Apple and the FBI are embroiled in a heated legal battle over something found in the pockets of millions of Americans: an iPhone.
FBI officials wish to investigate the contents of the phone belonging to Syed Rizwan Farook, one of the two shooters who attacked the Inland Regional Center in San Bernardino, Calif., in December. The shooters killed 14 people before police killed them in a shootout.
While investigating the shooting, the FBI obtained Farook’s iPhone 5c. It was a company phone owned by Farook’s employer, San Bernardino County.
The FBI says it already has access to the most recent backup of Farook’s iCloud account. However, that account stopped updating a month and a half before the attack, which gives the U.S. Attorney’s Office for the Central District of California reason to believe that there is something valuable on the actual phone.

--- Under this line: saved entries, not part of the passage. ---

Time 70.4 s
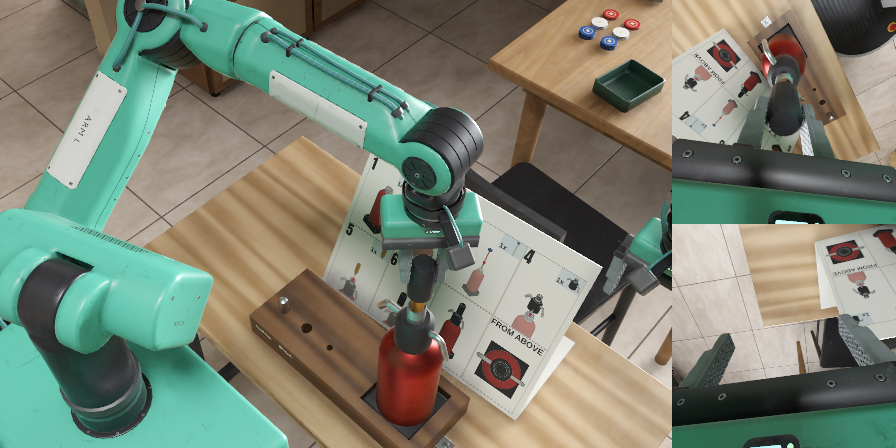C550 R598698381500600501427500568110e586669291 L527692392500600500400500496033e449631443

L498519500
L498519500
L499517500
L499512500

“This indicates to the FBI that Farook may have disabled the automatic iCloud backup function to hide evidence, and demonstrates that there may be relevant, critical communications and data around the time of the shooting that has thus far not been accessed, may reside solely on the SUBJECT DEVICE, and cannot be accessed by any other means known to either the government or Apple,” the Attorney’s Office wrote in a court filing.
Investigators have a warrant to search the phone, as well as permission from San Bernardino County. The problem is that the phone is passcode protected, and the FBI does not know what that passcode is. It cannot just guess the passcode, as the phone’s security system is designed to erase its contents after 10 failed entry attempts. The software also creates a mandatory delay between entering passcodes after a number of failed attempts, and it prevents the passcode from being entered by a computer.
That is where Apple comes in — or so the FBI would like.
Apple is denying the FBI’s request to create software that would override the iPhone’s security system. The tech-company is making its refusal on two grounds: first, that there is no such software for Apple to give the government, and second, that writing that software would be the same as hacking its own technology.
Apple also argues that creating this security-bypassing software poses a security risk for all iPhone customers.
The FBI argues that it only wants Apple to break into one phone, Farook’s phone, not phones all over the world.
Apple CEO Tim Cook does not buy this argument.
“The government suggests this tool could only be used once, on one phone,” he wrote in an open letter. “But that’s simply not true. Once created, the technique could be used over and over again, on any number of devices.”
Since Apple will not cooperate willingly, the FBI is using the justice system to try to get the company to comply. A federal judge issued an order compelling Apple to help the FBI on Feb. 16. The company has filed its opposition to this order, bringing the case to court.
The FBI is trying to force Apple to comply by citing the All Writs Act, part of the Judiciary Act of 1789. The law states that courts “may issue all writs necessary or appropriate in aid of their respective jurisdictions and agreeable to the usages and principles of law.” In essence, the FBI wants the courts to force Apple to create the software.
Apple argues using the All Writs Act in such a way, to push a manufacturer to develop a system for breaking into a phone designed to be impossible to unlock, would be unprecedented.
“If the government can use the All Writs Act to make it easier to unlock your iPhone, it would have the power to reach into anyone’s device to capture their data,” Cook said in his open letter.
Cook has emphasized the importance of privacy during his tenure as Apple’s CEO.
“Some of our most personal data is on the phone: our financial data, our health information, our conversations with our friends and family and coworkers,” he told NPR in October 2015.
“We do think that people want us to help them keep their lives private.”